When the Saints won it all in 2010, they had Will Smith and his 13 sacks. They beat the Colts, who featured Dwight Freeney and his 13.5. Only three other players in football had 13 or more that year.
And all five Super Bowl winners between 2007 and 2011 had at least one player with 13 or more sacks, which says a lot considering only 28 players in total were able to hit that mark during that half-decade span.
| 2013 | Seahawks | Michael Bennett | 8.5 | 29th |
| 2012 | Ravens | Paul Kruger | 9.0 | 23rd |
| 2011 | Giants | Jason Pierre-Paul | 16.5 | 4th |
| 2010 | Packers | Clay Matthews | 13.5 | 4th |
| 2009 | Saints | Will Smith | 13.0 | 5th |
| 2008 | Steelers | James Harrison | 16.0 | 4th |
| 2007 | Giants | Osi Umenyiora | 13.0 | 5th |
The New York Giants are well aware of this trend. They won two of the five championships during that stretch. In 2007, they led the league with 53 team sacks, and in 2011, they finished third with 48. In both cases, superhero pass-rushers carried the team on improbable Super Bowl runs, and it was the pass rush that twice broke the great Tom Brady in order to secure a pair of Lombardi Trophies.
| Year | Winner | Sacks | Rank | NFL average |
| 2013 | Seahawks | 44 | 8th | 41 |
| 2012 | Ravens | 37 | 15th | 37 |
| 2011 | Giants | 48 | 3rd | 37 |
| 2010 | Packers | 46 | 5th | 35 |
| 2009 | Saints | 35 | 15th | 34 |
| 2008 | Steelers | 51 | 2nd | 32 |
That's why the Giants need Jason Pierre-Paul more than ever in 2014. Because you can't win without a top-tier edge-rusher and a top-flight rush, and that's something the G-Men have lacked ever since an electric JPP led the team to its Super Bowl victory in 2011.
The Giants have invested deeply in the defensive backfield, but a revamped secondary will go to waste if the rush can't get significantly better. It's too much to overcome.
Last year, the Giants had only 34 sacks, which was seven below the league average. Their team sack rate of 5.4 ranked 29th in football. And that occurred despite the fact veteran defensive end Justin Tuck got strangely hot during the second half of the year.
In the offseason, the Giants let Tuck walk to Oakland while failing to retain starting defensive tackle Linval Joseph. Those two generated 41 percent of the team's sack total in 2013, and neither was replaced in a satisfactory way on the open market.
That leaves Pierre-Paul to work with a borderline starter in Robert Ayers as well as 2013 third-round wild-card Damontre Moore, who has yet to record a sack in his NFL career. He's also got Mathias Kiwanuka, but Kiwi is also aging and hasn't had more than six sacks in a season since 2008.
Last year, Osi Umenyiora escaped the cap-strapped Giants after a six-sack campaign. Tuck and Umenyiora both currently rank in the top six on the franchise's all-time sack list. That three-headed monster of Tuck, Osi and JPP was nearly unstoppable down the stretch in 2011.
So now, it's basically just Pierre-Paul, who was supposed to become a monster after that 16.5-sack 2011 campaign. That sack total shrunk to 6.5 in 2012, but most of us chalked that up to extra attention after a breakout season. After all, his pressure numbers remained about the same.

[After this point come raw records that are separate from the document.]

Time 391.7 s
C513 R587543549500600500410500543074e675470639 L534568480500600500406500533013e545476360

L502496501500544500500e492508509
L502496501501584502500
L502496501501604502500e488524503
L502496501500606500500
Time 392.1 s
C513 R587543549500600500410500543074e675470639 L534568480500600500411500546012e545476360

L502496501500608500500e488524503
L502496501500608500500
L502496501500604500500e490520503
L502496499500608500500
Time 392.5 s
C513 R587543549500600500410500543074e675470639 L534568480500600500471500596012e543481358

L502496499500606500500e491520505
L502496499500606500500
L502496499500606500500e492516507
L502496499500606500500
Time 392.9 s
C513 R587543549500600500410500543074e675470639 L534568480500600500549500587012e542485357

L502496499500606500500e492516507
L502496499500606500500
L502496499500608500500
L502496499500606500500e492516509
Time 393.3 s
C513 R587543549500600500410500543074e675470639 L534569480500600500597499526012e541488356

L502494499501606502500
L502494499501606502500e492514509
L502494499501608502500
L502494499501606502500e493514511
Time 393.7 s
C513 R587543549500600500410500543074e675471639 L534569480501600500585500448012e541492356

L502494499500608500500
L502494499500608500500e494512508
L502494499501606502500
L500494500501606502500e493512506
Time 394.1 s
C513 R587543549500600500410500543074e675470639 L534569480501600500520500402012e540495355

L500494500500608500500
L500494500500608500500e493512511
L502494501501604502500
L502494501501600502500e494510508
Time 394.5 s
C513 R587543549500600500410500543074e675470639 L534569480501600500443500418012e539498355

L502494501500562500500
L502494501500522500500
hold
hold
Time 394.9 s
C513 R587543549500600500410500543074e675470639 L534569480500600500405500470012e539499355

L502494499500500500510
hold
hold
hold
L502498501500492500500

But it all hit the fan in 2013. Offseason back surgery severely limited his production early, and a nagging shoulder injury shut him down late. The season was a write-off, and a lack of support from his fellow pass-rushers didn't help.
| Week 1, 2011 - Week 9, 2012 | 25 | 23 |
| Week 1, 2012 - Week 17, 2013 | 18 | 2 |
And now, with his support waning instead of gaining steam, it's all on Pierre-Paul to somehow rise above. That's a big reason Mike Tanier from Sports On Earth named JPP to his "All-Hinge Team," which is compromised of players who have their team's entire season riding on them.
"All of the familiar faces are gone from the Giants' defensive line. All that is left is JPP, JPP's expectations, JPP's injuries and JPP's disappointments, which makes for a troubling front four. OK, that's not quite true: Damontre Moore and Johnathan Hankins have upside, Cullen Jenkins is disruptive in spurts and Mathias Kiwanuka is still in the Kennedy rocker telling "how our front four single-handedly beat the undefeated Patriots" stories none of the youngsters believe. Without something close to the 2011 version of JPP, the Giants will have more trouble rushing the passer than the Cowboys.
"
It's usually not a bad thing to have your season hinge on a 25-year-old with a 16.5-sack season under his belt, but so much has changed since 2011 that nobody knows what to expect from Pierre-Paul entering 2014. Maybe his sophomore season was an anomaly because his pressure numbers continue to hold relatively steady...
| Total pressures | 56 | 54 | 31 |
| PFF pass-rushing productivity rating | 8.2 | 8.4 | 6.7 |
| Pressures pregame | 3.5 | 3.4 | 2.8 |
There's been a drop-off, but the decline doesn't mirror his plummeting sack totals. He just can't get to the quarterback anymore.
We saw a ton of this in 2011 and, to a lesser degree, in 2012...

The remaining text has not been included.